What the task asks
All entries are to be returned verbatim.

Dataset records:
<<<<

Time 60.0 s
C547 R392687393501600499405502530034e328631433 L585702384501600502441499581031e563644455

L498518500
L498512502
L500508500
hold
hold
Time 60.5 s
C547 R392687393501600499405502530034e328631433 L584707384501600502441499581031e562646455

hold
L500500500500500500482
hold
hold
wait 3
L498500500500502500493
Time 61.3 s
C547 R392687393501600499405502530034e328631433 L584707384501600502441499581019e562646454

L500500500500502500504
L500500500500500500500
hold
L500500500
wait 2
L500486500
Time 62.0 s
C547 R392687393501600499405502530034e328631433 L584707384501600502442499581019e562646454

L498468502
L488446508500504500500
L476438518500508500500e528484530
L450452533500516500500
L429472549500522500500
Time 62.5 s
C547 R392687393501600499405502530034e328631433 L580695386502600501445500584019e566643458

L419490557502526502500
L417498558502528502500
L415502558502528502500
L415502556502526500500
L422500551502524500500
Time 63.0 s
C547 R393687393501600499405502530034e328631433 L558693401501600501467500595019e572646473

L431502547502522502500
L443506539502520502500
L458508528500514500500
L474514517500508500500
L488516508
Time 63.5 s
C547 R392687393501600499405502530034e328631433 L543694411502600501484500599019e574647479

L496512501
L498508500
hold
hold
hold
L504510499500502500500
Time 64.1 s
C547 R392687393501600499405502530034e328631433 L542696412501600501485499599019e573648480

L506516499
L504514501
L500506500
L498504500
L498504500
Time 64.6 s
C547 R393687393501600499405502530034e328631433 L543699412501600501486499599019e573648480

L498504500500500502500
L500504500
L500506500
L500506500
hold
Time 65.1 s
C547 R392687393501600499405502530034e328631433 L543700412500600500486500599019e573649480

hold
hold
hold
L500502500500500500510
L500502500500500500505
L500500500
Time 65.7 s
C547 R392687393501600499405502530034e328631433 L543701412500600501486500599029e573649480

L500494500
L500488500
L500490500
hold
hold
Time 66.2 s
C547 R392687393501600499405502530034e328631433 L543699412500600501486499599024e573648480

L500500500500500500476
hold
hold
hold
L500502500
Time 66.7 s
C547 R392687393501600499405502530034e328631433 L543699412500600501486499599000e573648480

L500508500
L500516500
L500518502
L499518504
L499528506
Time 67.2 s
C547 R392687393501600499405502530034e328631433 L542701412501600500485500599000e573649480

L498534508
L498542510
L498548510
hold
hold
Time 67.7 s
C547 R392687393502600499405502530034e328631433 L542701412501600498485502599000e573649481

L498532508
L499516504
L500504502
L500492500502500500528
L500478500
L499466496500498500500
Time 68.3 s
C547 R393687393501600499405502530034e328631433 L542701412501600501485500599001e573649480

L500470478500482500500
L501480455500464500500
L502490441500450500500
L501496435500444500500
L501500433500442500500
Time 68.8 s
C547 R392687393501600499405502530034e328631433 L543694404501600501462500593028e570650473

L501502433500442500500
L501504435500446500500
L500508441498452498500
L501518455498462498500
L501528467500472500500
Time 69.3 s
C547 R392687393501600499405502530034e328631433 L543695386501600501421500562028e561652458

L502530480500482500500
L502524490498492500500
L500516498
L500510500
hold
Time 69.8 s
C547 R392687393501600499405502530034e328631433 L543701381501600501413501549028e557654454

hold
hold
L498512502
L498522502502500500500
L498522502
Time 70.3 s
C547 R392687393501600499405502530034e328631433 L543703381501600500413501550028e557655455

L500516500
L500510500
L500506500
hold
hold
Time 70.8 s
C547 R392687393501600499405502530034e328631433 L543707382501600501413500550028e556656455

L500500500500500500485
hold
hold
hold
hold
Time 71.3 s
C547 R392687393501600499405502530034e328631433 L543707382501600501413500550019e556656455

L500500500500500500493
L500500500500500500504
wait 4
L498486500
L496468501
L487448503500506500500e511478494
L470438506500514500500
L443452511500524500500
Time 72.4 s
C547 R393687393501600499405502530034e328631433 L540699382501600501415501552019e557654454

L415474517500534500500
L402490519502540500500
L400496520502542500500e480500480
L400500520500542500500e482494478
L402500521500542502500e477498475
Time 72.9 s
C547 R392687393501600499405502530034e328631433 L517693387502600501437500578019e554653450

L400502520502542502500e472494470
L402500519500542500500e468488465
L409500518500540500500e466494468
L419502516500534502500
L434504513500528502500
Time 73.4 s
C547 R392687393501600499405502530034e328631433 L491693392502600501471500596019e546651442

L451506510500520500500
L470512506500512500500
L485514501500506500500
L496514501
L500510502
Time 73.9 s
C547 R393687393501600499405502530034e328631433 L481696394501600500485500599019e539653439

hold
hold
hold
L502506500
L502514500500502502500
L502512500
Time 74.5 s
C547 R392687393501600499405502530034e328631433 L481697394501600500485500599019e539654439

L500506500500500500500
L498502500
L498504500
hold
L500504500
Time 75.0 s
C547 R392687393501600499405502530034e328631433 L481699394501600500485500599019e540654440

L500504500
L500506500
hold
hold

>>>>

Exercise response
Time 60.0 s
C547 R392687393501600499405502530034e328631433 L585702384501600502441499581031e563644455

L498518500
L498512502
L500508500
hold
hold
Time 60.5 s
C547 R392687393501600499405502530034e328631433 L584707384501600502441499581031e562646455

hold
L500500500500500500482
hold
hold
wait 3
L498500500500502500493
Time 61.3 s
C547 R392687393501600499405502530034e328631433 L584707384501600502441499581019e562646454

L500500500500502500504
L500500500500500500500
hold
L500500500
wait 2
L500486500
Time 62.0 s
C547 R392687393501600499405502530034e328631433 L584707384501600502442499581019e562646454

L498468502
L488446508500504500500
L476438518500508500500e528484530
L450452533500516500500
L429472549500522500500
Time 62.5 s
C547 R392687393501600499405502530034e328631433 L580695386502600501445500584019e566643458

L419490557502526502500
L417498558502528502500
L415502558502528502500
L415502556502526500500
L422500551502524500500
Time 63.0 s
C547 R393687393501600499405502530034e328631433 L558693401501600501467500595019e572646473

L431502547502522502500
L443506539502520502500
L458508528500514500500
L474514517500508500500
L488516508
Time 63.5 s
C547 R392687393501600499405502530034e328631433 L543694411502600501484500599019e574647479

L496512501
L498508500
hold
hold
hold
L504510499500502500500
Time 64.1 s
C547 R392687393501600499405502530034e328631433 L542696412501600501485499599019e573648480

L506516499
L504514501
L500506500
L498504500
L498504500
Time 64.6 s
C547 R393687393501600499405502530034e328631433 L543699412501600501486499599019e573648480

L498504500500500502500
L500504500
L500506500
L500506500
hold
Time 65.1 s
C547 R392687393501600499405502530034e328631433 L543700412500600500486500599019e573649480

hold
hold
hold
L500502500500500500510
L500502500500500500505
L500500500
Time 65.7 s
C547 R392687393501600499405502530034e328631433 L543701412500600501486500599029e573649480

L500494500
L500488500
L500490500
hold
hold
Time 66.2 s
C547 R392687393501600499405502530034e328631433 L543699412500600501486499599024e573648480

L500500500500500500476
hold
hold
hold
L500502500
Time 66.7 s
C547 R392687393501600499405502530034e328631433 L543699412500600501486499599000e573648480

L500508500
L500516500
L500518502
L499518504
L499528506
Time 67.2 s
C547 R392687393501600499405502530034e328631433 L542701412501600500485500599000e573649480

L498534508
L498542510
L498548510
hold
hold
Time 67.7 s
C547 R392687393502600499405502530034e328631433 L542701412501600498485502599000e573649481

L498532508
L499516504
L500504502
L500492500502500500528
L500478500
L499466496500498500500
Time 68.3 s
C547 R393687393501600499405502530034e328631433 L542701412501600501485500599001e573649480

L500470478500482500500
L501480455500464500500
L502490441500450500500
L501496435500444500500
L501500433500442500500
Time 68.8 s
C547 R392687393501600499405502530034e328631433 L543694404501600501462500593028e570650473

L501502433500442500500
L501504435500446500500
L500508441498452498500
L501518455498462498500
L501528467500472500500
Time 69.3 s
C547 R392687393501600499405502530034e328631433 L543695386501600501421500562028e561652458

L502530480500482500500
L502524490498492500500
L500516498
L500510500
hold
Time 69.8 s
C547 R392687393501600499405502530034e328631433 L543701381501600501413501549028e557654454

hold
hold
L498512502
L498522502502500500500
L498522502
Time 70.3 s
C547 R392687393501600499405502530034e328631433 L543703381501600500413501550028e557655455

L500516500
L500510500
L500506500
hold
hold
Time 70.8 s
C547 R392687393501600499405502530034e328631433 L543707382501600501413500550028e556656455

L500500500500500500485
hold
hold
hold
hold
Time 71.3 s
C547 R392687393501600499405502530034e328631433 L543707382501600501413500550019e556656455

L500500500500500500493
L500500500500500500504
wait 4
L498486500
L496468501
L487448503500506500500e511478494
L470438506500514500500
L443452511500524500500
Time 72.4 s
C547 R393687393501600499405502530034e328631433 L540699382501600501415501552019e557654454

L415474517500534500500
L402490519502540500500
L400496520502542500500e480500480
L400500520500542500500e482494478
L402500521500542502500e477498475
Time 72.9 s
C547 R392687393501600499405502530034e328631433 L517693387502600501437500578019e554653450

L400502520502542502500e472494470
L402500519500542500500e468488465
L409500518500540500500e466494468
L419502516500534502500
L434504513500528502500
Time 73.4 s
C547 R392687393501600499405502530034e328631433 L491693392502600501471500596019e546651442

L451506510500520500500
L470512506500512500500
L485514501500506500500
L496514501
L500510502
Time 73.9 s
C547 R393687393501600499405502530034e328631433 L481696394501600500485500599019e539653439

hold
hold
hold
L502506500
L502514500500502502500
L502512500
Time 74.5 s
C547 R392687393501600499405502530034e328631433 L481697394501600500485500599019e539654439

L500506500500500500500
L498502500
L498504500
hold
L500504500
Time 75.0 s
C547 R392687393501600499405502530034e328631433 L481699394501600500485500599019e540654440

L500504500
L500506500
hold
hold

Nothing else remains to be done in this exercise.